Answer: Unfortunately, I am not certain if you have a pepper plant (the vegetable pepper) or if you have one of several woody plants commonly called a "pepper tree." But, in general dropping leaves could indicate a pest or disease problem or under or overwatering.
Watering is a fairly common problem with container and with garden plants. The soil should be kept slightly moist like a wrung out sponge, not sopping wet and not dried out. With container plants, there should be a working drainage hole in the bottom of the pot to allow excess water to escape. If there is a saucer under the pot, empty it after watering the plant. How often to water will depend on the weather, the size of the pot in relation to the plant, and on the soil mix. Use your finger to dig into the soil and check it. If it is still damp, do not water yet. Do not wait so long between waterings that your plant wilts. When you water, make sure it is soaking into the soil and not running out between the soil and side of the container.

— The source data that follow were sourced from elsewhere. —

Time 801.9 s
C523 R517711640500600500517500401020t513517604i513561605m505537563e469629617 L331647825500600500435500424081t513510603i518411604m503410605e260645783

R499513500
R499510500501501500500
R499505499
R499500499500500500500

In the garden, you may need to water occasionally to supplement rain. Again, use your finger to check the soil. If it is still damp, do not water yet. When you do water, water slowly and deeply so it soaks down to the deeper roots. Apply it slowly at the soil surface and avoid wetting the foliage. It is better to water less often but deeply than to sprinkle lightly every day. After watering, wait a few hours and then dig down to see how far the water soaked in; sometimes it can be surprising.
If you do not think watering is the problem, I would suggest you consult with your local Cornell extension and see if they can help you diagnose the problem and suggest what to do for your plant. I'm sorry I can't be more specific long distance.